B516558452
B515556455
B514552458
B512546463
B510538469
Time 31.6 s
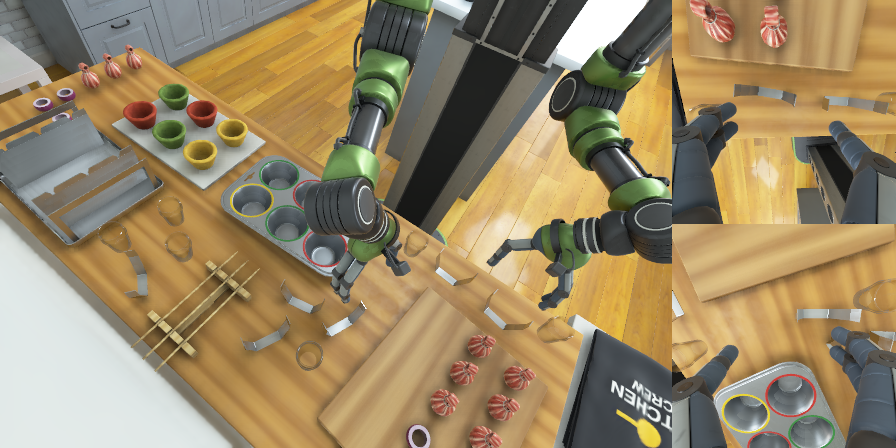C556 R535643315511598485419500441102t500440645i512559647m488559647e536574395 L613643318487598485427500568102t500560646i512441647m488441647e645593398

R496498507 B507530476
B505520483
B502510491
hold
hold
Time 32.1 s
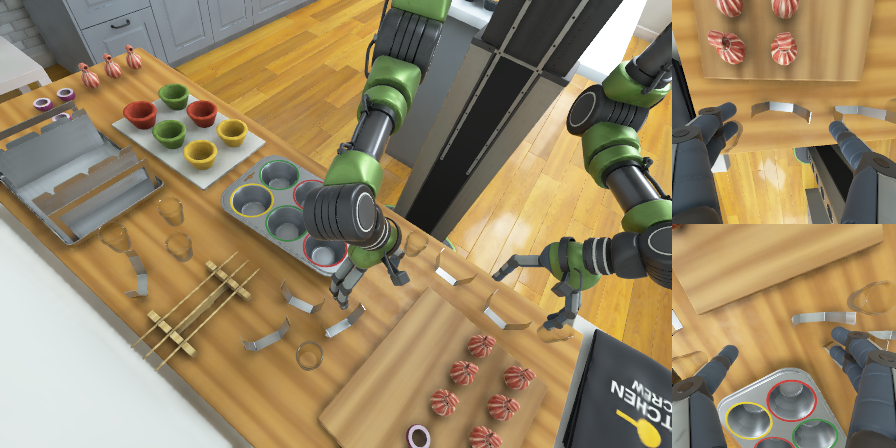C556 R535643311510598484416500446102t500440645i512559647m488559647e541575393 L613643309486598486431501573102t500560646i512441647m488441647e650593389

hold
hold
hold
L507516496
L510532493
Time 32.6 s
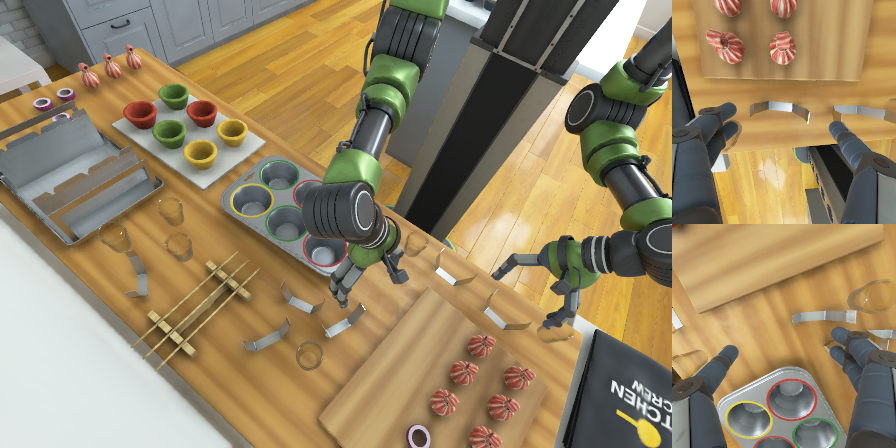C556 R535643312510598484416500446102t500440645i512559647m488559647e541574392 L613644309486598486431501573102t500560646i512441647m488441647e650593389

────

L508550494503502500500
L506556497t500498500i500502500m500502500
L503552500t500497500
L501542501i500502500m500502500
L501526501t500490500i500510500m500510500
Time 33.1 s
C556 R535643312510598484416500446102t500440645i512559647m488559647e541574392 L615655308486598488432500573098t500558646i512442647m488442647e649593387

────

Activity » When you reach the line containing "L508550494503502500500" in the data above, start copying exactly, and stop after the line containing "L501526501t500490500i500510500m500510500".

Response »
L508550494503502500500
L506556497t500498500i500502500m500502500
L503552500t500497500
L501542501i500502500m500502500
L501526501t500490500i500510500m500510500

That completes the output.